Term 1: D — Normal Distribution Function (NDF)

• Answers: How many microfacets are aligned to reflect light from ω_i toward ω_o?
• h = normalize(ω_i + ω_o) — the half-vector (between incoming and outgoing)
• Microfacets that reflect light from ω_i toward ω_o must have normal = h
• The NDF gives the statistical density of microfacets with normal h
• GGX (Trowbridge-Reitz) NDF — the industry standard:

D_GGX(h) = α² / [π · ((N·h)²·(α²-1) + 1)²]

• α = roughness²
• N·h = cosine of angle between surface normal and half-vector
• When roughness = 0: α = 0 → NDF becomes a delta function (perfect mirror)
• When roughness = 1: α = 1 → NDF is broad and flat (diffuse-like specular)
• Why GGX and not Phong NDF? GGX has a longer tail — looks much better for rough metals

Term 2: G — Geometry Shadowing/Masking

• Answers: Are microfacets blocked from seeing the light or camera?
• Two cases of geometry attenuation:
  • Shadowing — incoming light ray is blocked before reaching a microfacet
  • Masking — outgoing reflected ray is blocked before reaching the eye
• Smith approximation: treat them independently and multiply

G(ω_i, ω_o) = G_SchlickGGX(N·ω_i) · G_SchlickGGX(N·ω_o)

G_SchlickGGX(NdotX) = NdotX / [NdotX · (1-k) + k]

k = α/2    (for direct lighting)
k = (α+1)² / 8    (for image-based lighting)

• At grazing angles, NdotX → 0, so G → 0 — correct! Grazing light is mostly blocked
• This prevents the BRDF from blowing up at grazing angles

Term 3: F — Fresnel (Schlick Approximation)

• Answers: How much light is reflected vs transmitted as a function of angle?
• Real Fresnel is complex (involves complex refractive indices)
• Schlick 1994 approximation — fast and accurate:

F(θ) = F0 + (1 - F0) · (1 - cos θ)^5

cos θ = dot(ω_o, h)    (view · half-vector angle)

• F0 = reflectance at 0° (perpendicular view):
  • Dielectric: F0 = 0.04 (4%) — most plastics, skin, stone
  • Metal: F0 = albedo (50–100%, colored by the metal)
  • Blend: F0 = lerp(vec3(0.04), albedo, metallic)
• At θ = 0° (looking straight on): F = F0
• At θ = 90° (grazing): F = 1.0 (full reflection — ALL surfaces become mirrors!)

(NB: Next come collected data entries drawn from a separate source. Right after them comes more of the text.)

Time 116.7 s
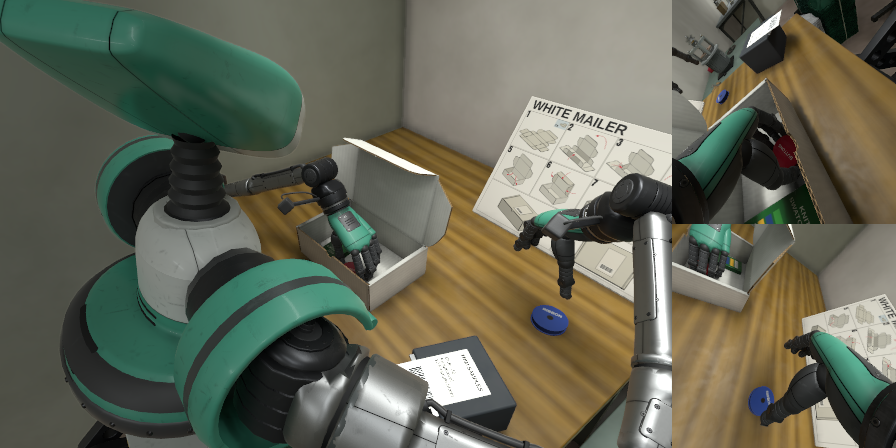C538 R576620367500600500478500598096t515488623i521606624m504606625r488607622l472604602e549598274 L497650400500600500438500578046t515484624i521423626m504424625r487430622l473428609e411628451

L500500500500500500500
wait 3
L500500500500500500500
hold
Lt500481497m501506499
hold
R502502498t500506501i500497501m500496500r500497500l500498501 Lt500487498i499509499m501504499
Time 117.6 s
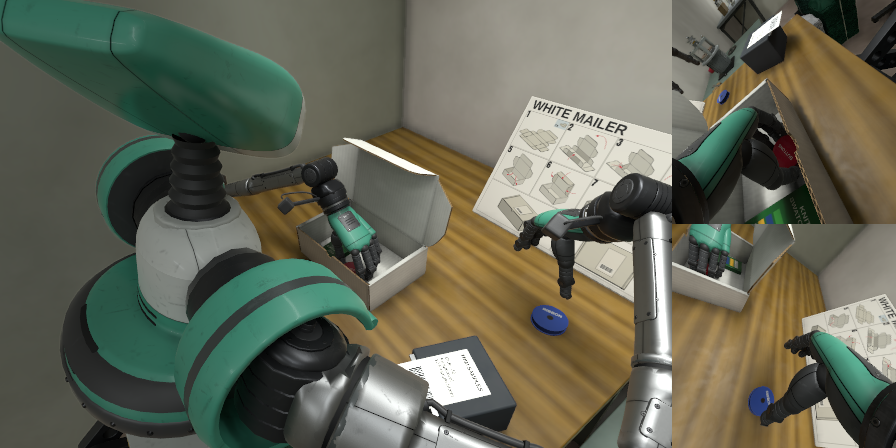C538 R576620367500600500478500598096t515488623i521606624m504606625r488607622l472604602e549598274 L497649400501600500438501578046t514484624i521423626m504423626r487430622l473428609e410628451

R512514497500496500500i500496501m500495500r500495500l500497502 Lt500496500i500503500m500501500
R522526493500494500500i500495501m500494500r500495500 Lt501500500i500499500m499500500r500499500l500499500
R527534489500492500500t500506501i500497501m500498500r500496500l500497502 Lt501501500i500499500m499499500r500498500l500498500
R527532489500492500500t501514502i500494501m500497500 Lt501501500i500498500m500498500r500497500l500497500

The Denominator: 4 · (N·ωᵢ) · (N·ωₒ)

• The 4 comes from the Jacobian of the half-vector transform
• N·ωᵢ and N·ωₒ are cosines — they account for projected area
• Without this denominator, the BRDF would not integrate to ≤ 1

The Diffuse Term

• Remember: energy that’s NOT reflected as specular can become diffuse
• Diffuse energy = what’s left after Fresnel reflection
• Metals have no diffuse (they absorb transmitted light immediately)

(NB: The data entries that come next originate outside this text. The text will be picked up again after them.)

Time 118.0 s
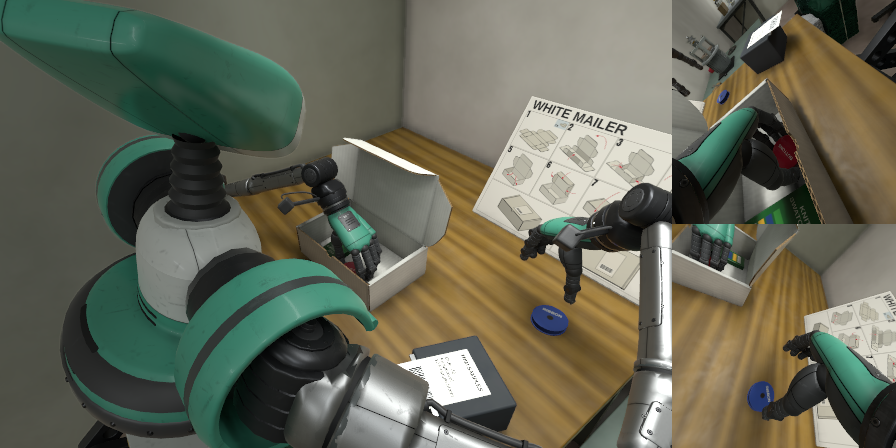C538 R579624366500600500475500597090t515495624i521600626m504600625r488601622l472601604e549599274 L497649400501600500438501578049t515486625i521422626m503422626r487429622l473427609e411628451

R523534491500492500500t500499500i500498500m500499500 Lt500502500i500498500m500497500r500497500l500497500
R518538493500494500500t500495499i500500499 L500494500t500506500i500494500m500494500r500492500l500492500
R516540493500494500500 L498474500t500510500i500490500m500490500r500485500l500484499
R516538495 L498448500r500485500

k_specular = F  (Fresnel gives the specular fraction)
k_diffuse  = (1 - F) · (1 - metallic)

f_diffuse = k_diffuse · (albedo / π)

• The 1/π in Lambertian diffuse ensures energy conservation over the hemisphere
• Full BRDF: f_total = f_diffuse + f_specular

🔴 Chapter 6 — Complete PBR Shader (GLSL)

• A complete, commented PBR fragment shader you can use as a reference.
• This implements direct lighting — one directional light, no IBL.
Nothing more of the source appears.